Climate change, energy security and the role of the Canadian oil & gas industry
January 2022 | SPECIAL REPORT: ENERGY & UTILITIES
Financier Worldwide Magazine
January 2022 Issue
Dealing with climate change is one of the most significant global imperatives of our time. The world needs solutions that can be acted upon locally, nationally, regionally and globally. But, on the eve of the global climate conference, COP26, the US called on the Organisation of the Petroleum Exporting Countries (OPEC) to produce more crude oil to ease the disruption of high prices brought on by insufficient supply, Europe is in an energy crisis, looking to Russia to supply much needed natural gas, and China is increasing its coal production to meet increasing energy demands. Energy security and lifting people out of poverty is a top priority for all nations. Fossil fuels will remain part of the global energy mix for decades to come. The question is, should we view these imperatives as intractable trade-offs or trade-offs to innovate around or thrive within?
The nations which came together at COP26 know that it must be the latter. None are prepared to simply shut-in the production of hydrocarbons. This means that the hydrocarbons industry needs to play an active role in generating global energy solutions to climate change. This is something that the Canadian oil & gas industry has known and acted on intuitively for some time and is increasingly and deliberately part of their strategic action plans.

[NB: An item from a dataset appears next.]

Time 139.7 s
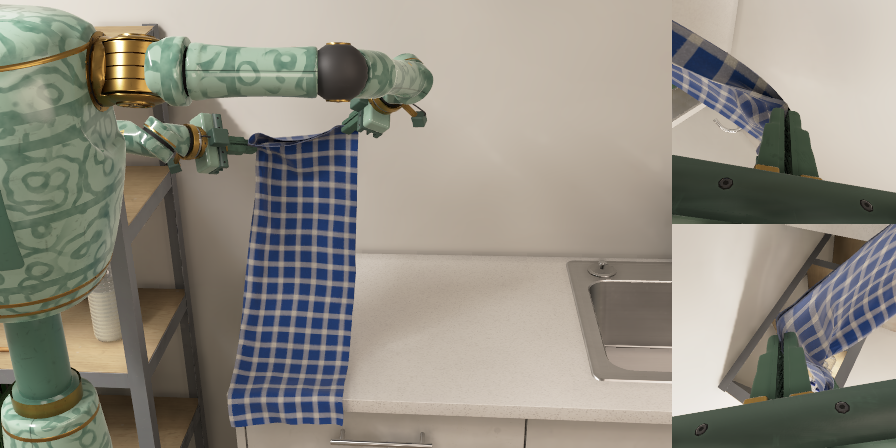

Canada is the fourth-largest producer of crude oil and the fifth-largest producer of natural gas in the world. As a country, Canada’s CO2 emission intensity on a per capita basis is relatively high (approximately 15Mt of CO2 per capita), similar to the US and much higher than the People’s Republic of China (approximately 7.2Mt of CO2 per capita). However, on an absolute basis, Canada’ 2020 global share of CO2 emissions from fossil fuels is only 1.54 percent, compared with the US at 13.5 percent and China at almost 31 percent. The top three emitters, the US, China and India, collectively were responsible for producing more than 50 percent of CO2 emissions in 2020. On a cumulative basis, from 1750 to 2019, Canada’s share of CO2 emissions is 1.99 percent. By contrast, the US’s cumulative share of CO2 emissions in that same period is almost 25 percent.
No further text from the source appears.